In this post, I want to show you some of most fascinating websites that Google employees have created and how you can use them as educational tools.

1. Google Trends Visualizer

Tap into the visual intelligence of the global brain by visualizing search trends as they are happening right now in every country in the world. I recommend downloading the free Google Trends Visualizer screensaver so you can observe real-time trends anytime.
Google Trends Visualizer

2. World Wonders Project

Explore the ancient and modern wonders of the world like Angor Wat, the Pyramids of Giza, Stonehenge and the Great Barrier Reef in high-res photos and 3D Street View style imagery. It will surely inspire you to learn more about these mysterious and beautiful places.
Google World Wonders Project

3. Solve For X

Solve For A is a platform for discussing radical technology ideas for solving global problems. Inspired by Google X, this website will challenge you to think bigger and to speculate about technological “moonshots” that could change the world for the better.

4. Google Public Data Explorer

Search through databases from around the world, including the World Bank, OECD, Eurostat and the U.S. Census Bureau. After you find what you want, filter through categories to make graphs with the axes you want.
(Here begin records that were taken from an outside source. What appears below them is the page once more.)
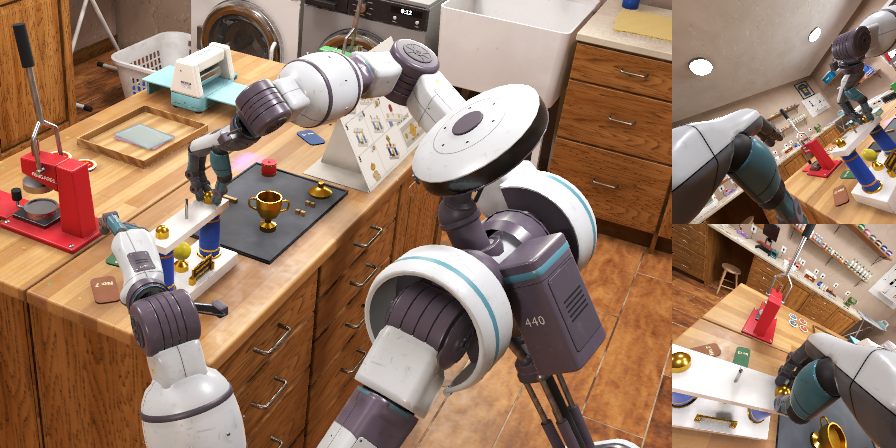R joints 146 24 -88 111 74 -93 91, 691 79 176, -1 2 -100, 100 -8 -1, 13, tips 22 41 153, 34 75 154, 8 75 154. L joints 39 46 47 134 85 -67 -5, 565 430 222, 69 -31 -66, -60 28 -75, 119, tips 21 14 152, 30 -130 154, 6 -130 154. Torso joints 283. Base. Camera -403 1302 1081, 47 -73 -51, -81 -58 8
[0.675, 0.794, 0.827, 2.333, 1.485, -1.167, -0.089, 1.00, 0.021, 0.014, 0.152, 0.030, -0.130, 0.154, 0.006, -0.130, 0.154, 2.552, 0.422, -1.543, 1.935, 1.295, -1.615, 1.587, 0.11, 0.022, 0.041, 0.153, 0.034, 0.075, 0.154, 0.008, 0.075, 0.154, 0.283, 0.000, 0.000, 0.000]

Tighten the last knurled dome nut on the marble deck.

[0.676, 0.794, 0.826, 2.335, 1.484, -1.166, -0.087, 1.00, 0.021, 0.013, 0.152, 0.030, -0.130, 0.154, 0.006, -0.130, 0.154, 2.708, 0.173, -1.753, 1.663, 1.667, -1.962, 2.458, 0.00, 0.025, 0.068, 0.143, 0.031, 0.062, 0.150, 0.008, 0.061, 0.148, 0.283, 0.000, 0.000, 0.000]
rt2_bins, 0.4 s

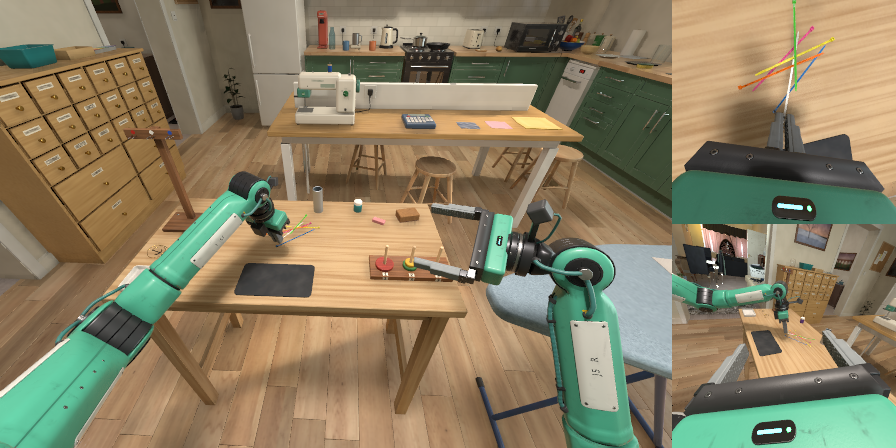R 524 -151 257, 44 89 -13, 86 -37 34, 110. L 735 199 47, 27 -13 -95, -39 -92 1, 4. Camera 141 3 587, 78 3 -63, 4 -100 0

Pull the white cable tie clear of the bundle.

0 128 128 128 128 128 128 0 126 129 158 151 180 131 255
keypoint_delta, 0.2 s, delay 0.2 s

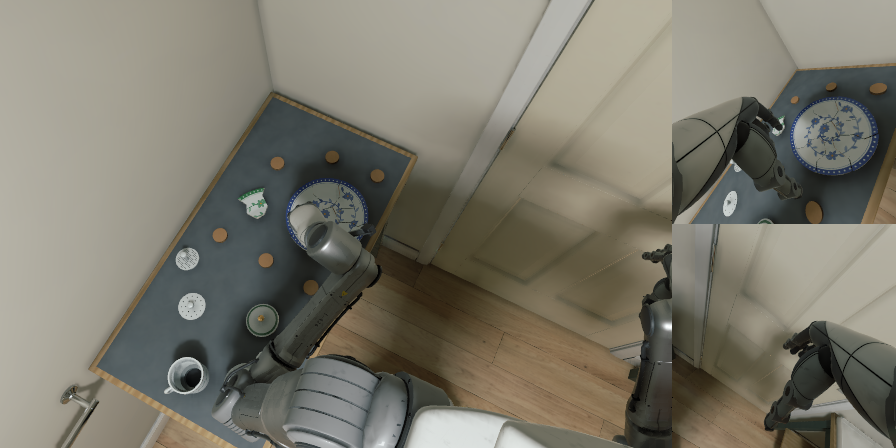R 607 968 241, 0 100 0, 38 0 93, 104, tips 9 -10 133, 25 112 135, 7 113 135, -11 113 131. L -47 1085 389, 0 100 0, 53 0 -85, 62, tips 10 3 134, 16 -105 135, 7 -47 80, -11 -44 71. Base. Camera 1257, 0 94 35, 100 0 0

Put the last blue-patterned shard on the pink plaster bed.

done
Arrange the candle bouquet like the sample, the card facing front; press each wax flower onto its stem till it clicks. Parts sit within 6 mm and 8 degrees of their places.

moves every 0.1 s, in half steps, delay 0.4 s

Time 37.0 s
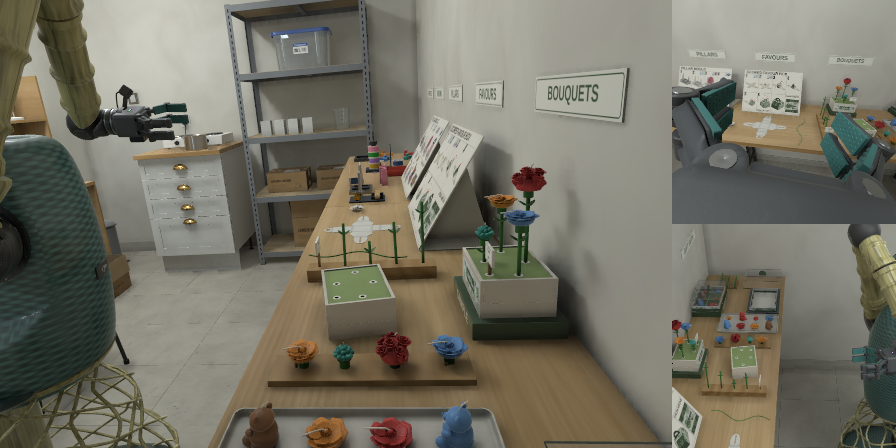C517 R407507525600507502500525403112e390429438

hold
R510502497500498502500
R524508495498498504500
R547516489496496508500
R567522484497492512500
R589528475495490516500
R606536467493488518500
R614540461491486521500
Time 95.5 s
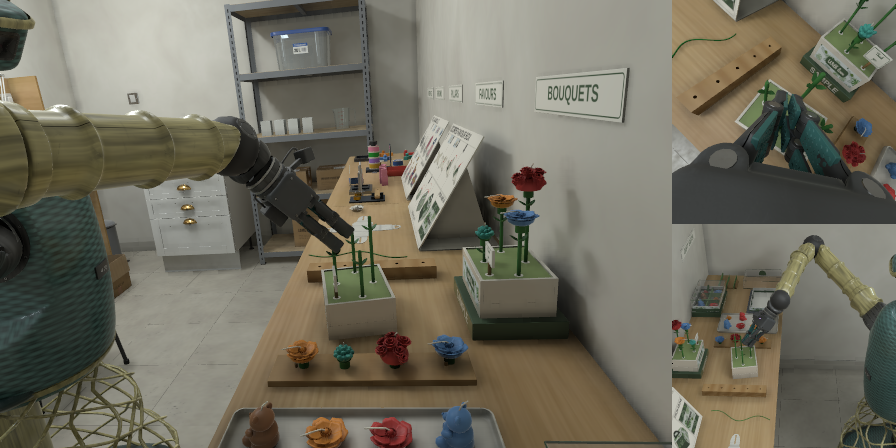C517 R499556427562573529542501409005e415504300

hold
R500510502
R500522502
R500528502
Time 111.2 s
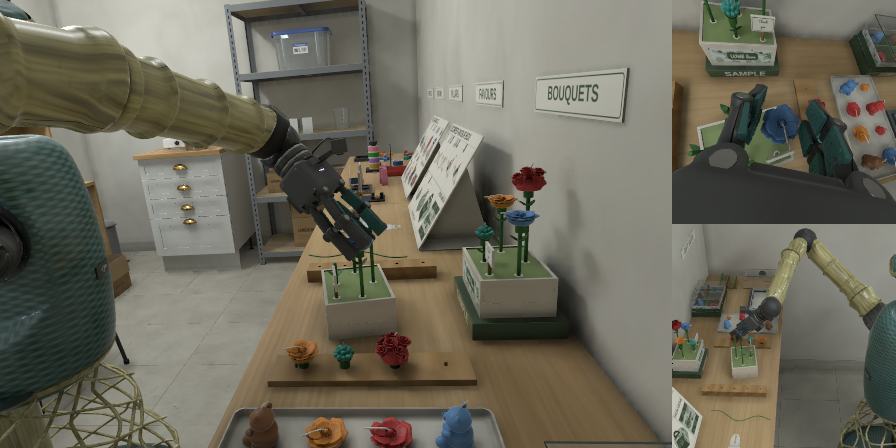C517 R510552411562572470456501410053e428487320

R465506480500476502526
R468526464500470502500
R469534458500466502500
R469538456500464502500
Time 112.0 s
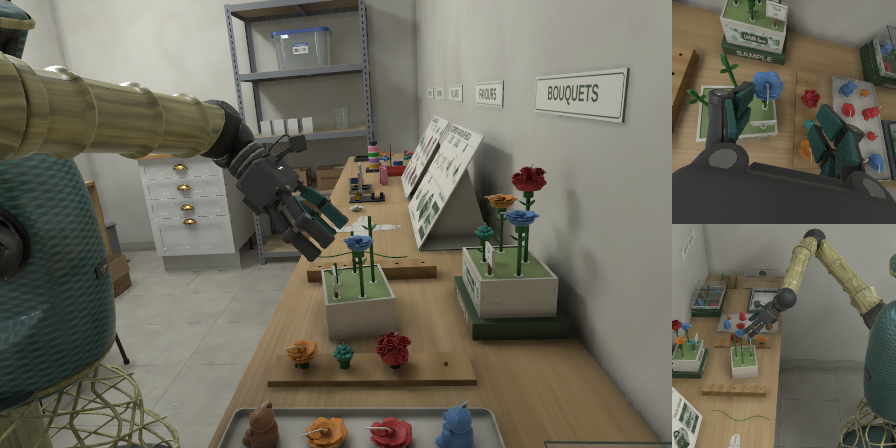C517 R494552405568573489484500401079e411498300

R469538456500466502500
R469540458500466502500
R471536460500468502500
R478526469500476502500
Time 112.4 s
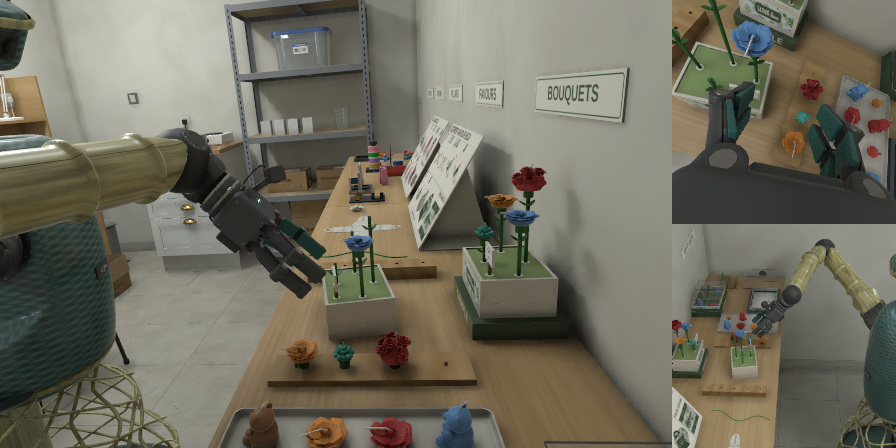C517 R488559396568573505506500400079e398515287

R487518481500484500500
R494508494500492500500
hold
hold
Google Public Data Explorer

5. The Evolution of the Web

Explore the evolution of the technologies that power the World Wide Web. You can even look at how webpages and technologies like web browsers used to look like, if you want to be reminded of how far we have come in such a short time.
The Evolution of the Web

6. Ingress

Google’s intriguing augmented reality mobile game for iPhone and Android. Discover interesting places where you live in this urban exploration game.

7. Google Sky

I’m sure you’ve explored Google Earth, but did you know that you can fly through space with Google Sky? In addition to exploring our solar system and distant constellations, you can also check out the awe-inspiring topography of Google Moon and Google Mars.
Google Sky

8. Build LEGO With Chrome

Now you can build with LEGO bricks using Google Maps as your baseplate in Chrome. Google and LEGO have built an excellent creative academy that shows you how to build your own LEGO cities and LEGO-fied versions of popular landmarks.
Build LEGO with Chrome

9. Google Art Project

Browse super his-res photos of artwork from over 400 of the world’s greatest art museums. You can take virtual gallery tours with audio and video guidance, zoom in on individual artwork masterpieces and even create your own virtual collections.
Google Art Project

10. Creative Sandbox Guide

Google’s Creative Sandbox is a guide to ideas that blend creativity with technology. It shows you how to use new technology to solve problems for businesses and organizations and ties together with their excellent educational resources Think With Google and Our Mobile Planet.
Google Creative Sandbox

11. Google Earth Flight Simulator

I’m sure you’ve probably already heard of Google Earth but if you haven’t used it in the last year, you’ll be amazed at the 3D detail in the latest version. Zoom in on the 3D ridgelines of mountaintops and between skyscrapers in major cities. To activate the awesome flight simulator download Google Earth and and press CTRL + Option + A.
Google Earth Flight Simulator

12. SmartyPins

Google has recently released a new Maps game called SmartyPins for geographic trivia. It’s a fun way to explore and learn about your community.